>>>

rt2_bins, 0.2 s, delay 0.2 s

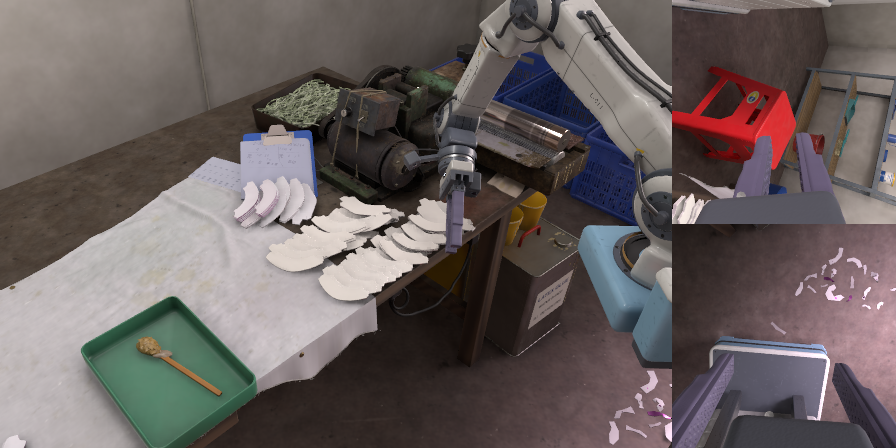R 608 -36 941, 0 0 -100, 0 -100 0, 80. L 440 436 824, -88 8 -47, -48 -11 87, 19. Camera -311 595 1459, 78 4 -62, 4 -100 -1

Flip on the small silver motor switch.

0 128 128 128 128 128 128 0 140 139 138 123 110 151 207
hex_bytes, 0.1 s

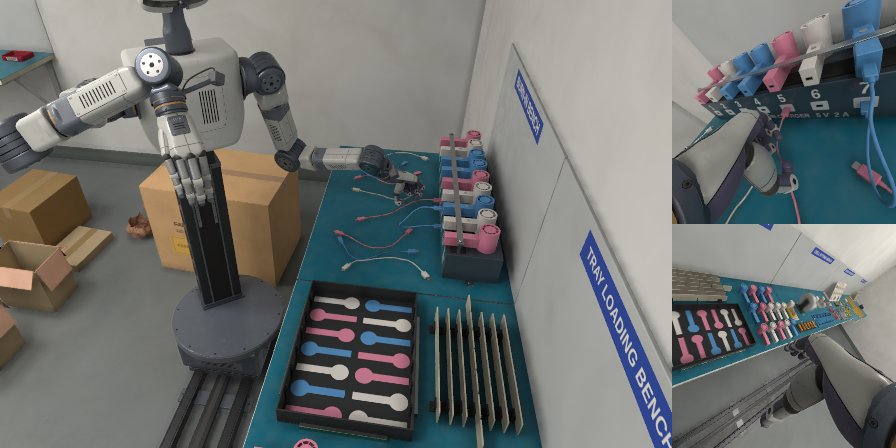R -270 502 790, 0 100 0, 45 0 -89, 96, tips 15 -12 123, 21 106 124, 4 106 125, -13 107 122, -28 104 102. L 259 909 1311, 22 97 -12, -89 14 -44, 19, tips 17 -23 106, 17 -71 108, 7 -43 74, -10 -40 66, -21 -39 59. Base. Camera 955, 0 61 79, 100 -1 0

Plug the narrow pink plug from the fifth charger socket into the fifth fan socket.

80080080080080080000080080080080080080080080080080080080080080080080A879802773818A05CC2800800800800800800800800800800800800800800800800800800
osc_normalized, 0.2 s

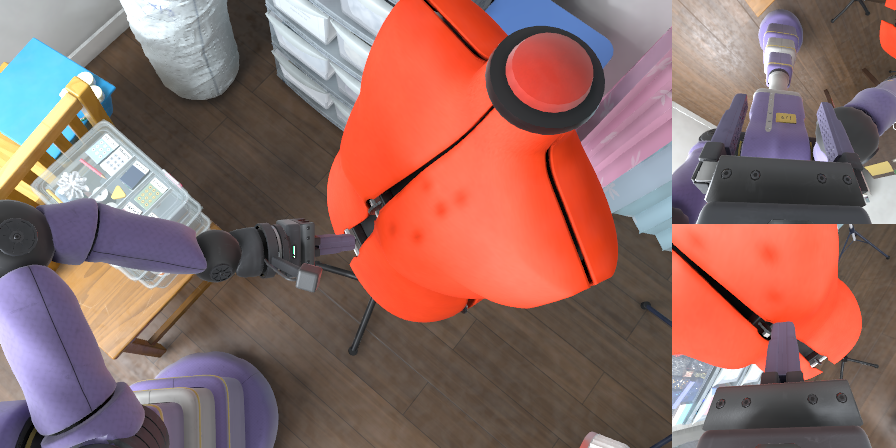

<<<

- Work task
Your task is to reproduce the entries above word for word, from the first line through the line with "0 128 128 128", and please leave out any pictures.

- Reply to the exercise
rt2_bins, 0.2 s, delay 0.2 s

R 608 -36 941, 0 0 -100, 0 -100 0, 80. L 440 436 824, -88 8 -47, -48 -11 87, 19. Camera -311 595 1459, 78 4 -62, 4 -100 -1

Flip on the small silver motor switch.

0 128 128 128 128 128 128 0 140 139 138 123 110 151 207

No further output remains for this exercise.